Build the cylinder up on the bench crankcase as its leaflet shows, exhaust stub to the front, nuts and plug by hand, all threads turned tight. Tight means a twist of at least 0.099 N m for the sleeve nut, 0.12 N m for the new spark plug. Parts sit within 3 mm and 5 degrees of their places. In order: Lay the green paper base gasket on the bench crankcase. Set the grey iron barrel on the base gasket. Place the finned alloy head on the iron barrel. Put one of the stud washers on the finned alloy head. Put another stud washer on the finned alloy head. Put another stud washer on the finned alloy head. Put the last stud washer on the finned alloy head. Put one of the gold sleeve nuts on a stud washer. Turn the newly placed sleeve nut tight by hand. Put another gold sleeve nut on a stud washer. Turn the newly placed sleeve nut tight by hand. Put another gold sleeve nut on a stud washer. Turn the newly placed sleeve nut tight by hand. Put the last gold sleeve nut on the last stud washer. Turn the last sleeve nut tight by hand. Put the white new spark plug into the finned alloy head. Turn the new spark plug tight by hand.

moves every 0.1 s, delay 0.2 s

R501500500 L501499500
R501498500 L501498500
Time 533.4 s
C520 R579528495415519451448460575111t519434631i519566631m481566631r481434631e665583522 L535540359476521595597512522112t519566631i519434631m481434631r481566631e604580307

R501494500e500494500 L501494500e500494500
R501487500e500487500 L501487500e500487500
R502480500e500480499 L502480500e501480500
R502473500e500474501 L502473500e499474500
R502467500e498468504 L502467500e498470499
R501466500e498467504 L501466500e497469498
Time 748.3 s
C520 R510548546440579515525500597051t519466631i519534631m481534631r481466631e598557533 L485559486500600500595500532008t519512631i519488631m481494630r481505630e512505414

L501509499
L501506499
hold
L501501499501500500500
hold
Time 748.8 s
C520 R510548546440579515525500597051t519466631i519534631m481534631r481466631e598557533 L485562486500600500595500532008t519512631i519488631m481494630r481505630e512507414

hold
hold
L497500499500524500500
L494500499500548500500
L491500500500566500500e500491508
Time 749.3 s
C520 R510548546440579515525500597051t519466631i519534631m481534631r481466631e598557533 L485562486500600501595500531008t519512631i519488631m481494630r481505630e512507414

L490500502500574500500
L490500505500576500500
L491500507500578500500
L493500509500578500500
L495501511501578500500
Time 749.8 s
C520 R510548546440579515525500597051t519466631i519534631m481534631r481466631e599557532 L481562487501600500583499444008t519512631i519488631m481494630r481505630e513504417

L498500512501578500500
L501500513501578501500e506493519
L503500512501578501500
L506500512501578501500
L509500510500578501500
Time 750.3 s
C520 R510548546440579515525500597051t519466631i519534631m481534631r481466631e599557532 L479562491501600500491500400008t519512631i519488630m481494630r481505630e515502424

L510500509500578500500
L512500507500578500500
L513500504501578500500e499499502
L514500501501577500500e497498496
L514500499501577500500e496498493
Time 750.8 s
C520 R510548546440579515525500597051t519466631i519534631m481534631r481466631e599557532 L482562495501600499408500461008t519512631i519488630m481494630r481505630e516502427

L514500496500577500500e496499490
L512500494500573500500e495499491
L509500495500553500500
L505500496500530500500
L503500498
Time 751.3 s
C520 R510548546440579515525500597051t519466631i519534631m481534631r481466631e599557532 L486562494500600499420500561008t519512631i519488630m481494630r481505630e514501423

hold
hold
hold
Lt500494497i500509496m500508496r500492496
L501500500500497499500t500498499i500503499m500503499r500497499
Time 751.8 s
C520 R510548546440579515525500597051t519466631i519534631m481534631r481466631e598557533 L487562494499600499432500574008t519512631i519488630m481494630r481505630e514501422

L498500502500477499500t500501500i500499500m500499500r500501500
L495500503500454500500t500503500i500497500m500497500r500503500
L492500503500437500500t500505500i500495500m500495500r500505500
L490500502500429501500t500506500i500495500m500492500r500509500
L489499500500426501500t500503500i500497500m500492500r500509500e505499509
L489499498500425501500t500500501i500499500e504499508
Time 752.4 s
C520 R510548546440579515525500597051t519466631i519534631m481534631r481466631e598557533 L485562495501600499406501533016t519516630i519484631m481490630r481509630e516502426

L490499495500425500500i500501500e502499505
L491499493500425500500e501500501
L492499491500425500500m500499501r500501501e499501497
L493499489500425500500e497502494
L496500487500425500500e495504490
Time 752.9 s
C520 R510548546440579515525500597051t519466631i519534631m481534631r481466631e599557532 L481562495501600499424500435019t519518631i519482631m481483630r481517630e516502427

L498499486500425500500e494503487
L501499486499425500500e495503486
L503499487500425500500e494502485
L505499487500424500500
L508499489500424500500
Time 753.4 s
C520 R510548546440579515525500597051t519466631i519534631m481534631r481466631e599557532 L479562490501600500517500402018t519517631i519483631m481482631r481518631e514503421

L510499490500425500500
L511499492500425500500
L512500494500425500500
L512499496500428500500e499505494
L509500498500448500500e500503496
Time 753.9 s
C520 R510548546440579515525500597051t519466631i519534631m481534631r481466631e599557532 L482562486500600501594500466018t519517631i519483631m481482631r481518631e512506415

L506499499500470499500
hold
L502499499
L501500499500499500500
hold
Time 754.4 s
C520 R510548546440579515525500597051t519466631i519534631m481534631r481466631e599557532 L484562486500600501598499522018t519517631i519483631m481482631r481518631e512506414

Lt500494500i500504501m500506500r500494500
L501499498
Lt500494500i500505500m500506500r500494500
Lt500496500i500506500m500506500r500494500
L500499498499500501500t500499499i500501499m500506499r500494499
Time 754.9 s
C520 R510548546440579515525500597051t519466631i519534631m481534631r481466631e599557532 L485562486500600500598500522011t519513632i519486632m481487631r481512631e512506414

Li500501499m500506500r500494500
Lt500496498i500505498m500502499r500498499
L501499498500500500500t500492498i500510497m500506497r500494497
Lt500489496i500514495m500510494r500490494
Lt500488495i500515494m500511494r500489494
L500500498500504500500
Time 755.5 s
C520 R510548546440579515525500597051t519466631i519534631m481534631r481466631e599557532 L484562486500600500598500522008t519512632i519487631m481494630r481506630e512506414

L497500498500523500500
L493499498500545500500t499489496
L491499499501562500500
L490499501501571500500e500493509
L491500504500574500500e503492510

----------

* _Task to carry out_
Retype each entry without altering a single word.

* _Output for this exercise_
Build the cylinder up on the bench crankcase as its leaflet shows, exhaust stub to the front, nuts and plug by hand, all threads turned tight. Tight means a twist of at least 0.099 N m for the sleeve nut, 0.12 N m for the new spark plug. Parts sit within 3 mm and 5 degrees of their places. In order: Lay the green paper base gasket on the bench crankcase. Set the grey iron barrel on the base gasket. Place the finned alloy head on the iron barrel. Put one of the stud washers on the finned alloy head. Put another stud washer on the finned alloy head. Put another stud washer on the finned alloy head. Put the last stud washer on the finned alloy head. Put one of the gold sleeve nuts on a stud washer. Turn the newly placed sleeve nut tight by hand. Put another gold sleeve nut on a stud washer. Turn the newly placed sleeve nut tight by hand. Put another gold sleeve nut on a stud washer. Turn the newly placed sleeve nut tight by hand. Put the last gold sleeve nut on the last stud washer. Turn the last sleeve nut tight by hand. Put the white new spark plug into the finned alloy head. Turn the new spark plug tight by hand.

moves every 0.1 s, delay 0.2 s

R501500500 L501499500
R501498500 L501498500
Time 533.4 s
C520 R579528495415519451448460575111t519434631i519566631m481566631r481434631e665583522 L535540359476521595597512522112t519566631i519434631m481434631r481566631e604580307

R501494500e500494500 L501494500e500494500
R501487500e500487500 L501487500e500487500
R502480500e500480499 L502480500e501480500
R502473500e500474501 L502473500e499474500
R502467500e498468504 L502467500e498470499
R501466500e498467504 L501466500e497469498
Time 748.3 s
C520 R510548546440579515525500597051t519466631i519534631m481534631r481466631e598557533 L485559486500600500595500532008t519512631i519488631m481494630r481505630e512505414

L501509499
L501506499
hold
L501501499501500500500
hold
Time 748.8 s
C520 R510548546440579515525500597051t519466631i519534631m481534631r481466631e598557533 L485562486500600500595500532008t519512631i519488631m481494630r481505630e512507414

hold
hold
L497500499500524500500
L494500499500548500500
L491500500500566500500e500491508
Time 749.3 s
C520 R510548546440579515525500597051t519466631i519534631m481534631r481466631e598557533 L485562486500600501595500531008t519512631i519488631m481494630r481505630e512507414

L490500502500574500500
L490500505500576500500
L491500507500578500500
L493500509500578500500
L495501511501578500500
Time 749.8 s
C520 R510548546440579515525500597051t519466631i519534631m481534631r481466631e599557532 L481562487501600500583499444008t519512631i519488631m481494630r481505630e513504417

L498500512501578500500
L501500513501578501500e506493519
L503500512501578501500
L506500512501578501500
L509500510500578501500
Time 750.3 s
C520 R510548546440579515525500597051t519466631i519534631m481534631r481466631e599557532 L479562491501600500491500400008t519512631i519488630m481494630r481505630e515502424

L510500509500578500500
L512500507500578500500
L513500504501578500500e499499502
L514500501501577500500e497498496
L514500499501577500500e496498493
Time 750.8 s
C520 R510548546440579515525500597051t519466631i519534631m481534631r481466631e599557532 L482562495501600499408500461008t519512631i519488630m481494630r481505630e516502427

L514500496500577500500e496499490
L512500494500573500500e495499491
L509500495500553500500
L505500496500530500500
L503500498
Time 751.3 s
C520 R510548546440579515525500597051t519466631i519534631m481534631r481466631e599557532 L486562494500600499420500561008t519512631i519488630m481494630r481505630e514501423

hold
hold
hold
Lt500494497i500509496m500508496r500492496
L501500500500497499500t500498499i500503499m500503499r500497499
Time 751.8 s
C520 R510548546440579515525500597051t519466631i519534631m481534631r481466631e598557533 L487562494499600499432500574008t519512631i519488630m481494630r481505630e514501422

L498500502500477499500t500501500i500499500m500499500r500501500
L495500503500454500500t500503500i500497500m500497500r500503500
L492500503500437500500t500505500i500495500m500495500r500505500
L490500502500429501500t500506500i500495500m500492500r500509500
L489499500500426501500t500503500i500497500m500492500r500509500e505499509
L489499498500425501500t500500501i500499500e504499508
Time 752.4 s
C520 R510548546440579515525500597051t519466631i519534631m481534631r481466631e598557533 L485562495501600499406501533016t519516630i519484631m481490630r481509630e516502426

L490499495500425500500i500501500e502499505
L491499493500425500500e501500501
L492499491500425500500m500499501r500501501e499501497
L493499489500425500500e497502494
L496500487500425500500e495504490
Time 752.9 s
C520 R510548546440579515525500597051t519466631i519534631m481534631r481466631e599557532 L481562495501600499424500435019t519518631i519482631m481483630r481517630e516502427

L498499486500425500500e494503487
L501499486499425500500e495503486
L503499487500425500500e494502485
L505499487500424500500
L508499489500424500500
Time 753.4 s
C520 R510548546440579515525500597051t519466631i519534631m481534631r481466631e599557532 L479562490501600500517500402018t519517631i519483631m481482631r481518631e514503421

L510499490500425500500
L511499492500425500500
L512500494500425500500
L512499496500428500500e499505494
L509500498500448500500e500503496
Time 753.9 s
C520 R510548546440579515525500597051t519466631i519534631m481534631r481466631e599557532 L482562486500600501594500466018t519517631i519483631m481482631r481518631e512506415

L506499499500470499500
hold
L502499499
L501500499500499500500
hold
Time 754.4 s
C520 R510548546440579515525500597051t519466631i519534631m481534631r481466631e599557532 L484562486500600501598499522018t519517631i519483631m481482631r481518631e512506414

Lt500494500i500504501m500506500r500494500
L501499498
Lt500494500i500505500m500506500r500494500
Lt500496500i500506500m500506500r500494500
L500499498499500501500t500499499i500501499m500506499r500494499
Time 754.9 s
C520 R510548546440579515525500597051t519466631i519534631m481534631r481466631e599557532 L485562486500600500598500522011t519513632i519486632m481487631r481512631e512506414

Li500501499m500506500r500494500
Lt500496498i500505498m500502499r500498499
L501499498500500500500t500492498i500510497m500506497r500494497
Lt500489496i500514495m500510494r500490494
Lt500488495i500515494m500511494r500489494
L500500498500504500500
Time 755.5 s
C520 R510548546440579515525500597051t519466631i519534631m481534631r481466631e599557532 L484562486500600500598500522008t519512632i519487631m481494630r481506630e512506414

L497500498500523500500
L493499498500545500500t499489496
L491499499501562500500
L490499501501571500500e500493509
L491500504500574500500e503492510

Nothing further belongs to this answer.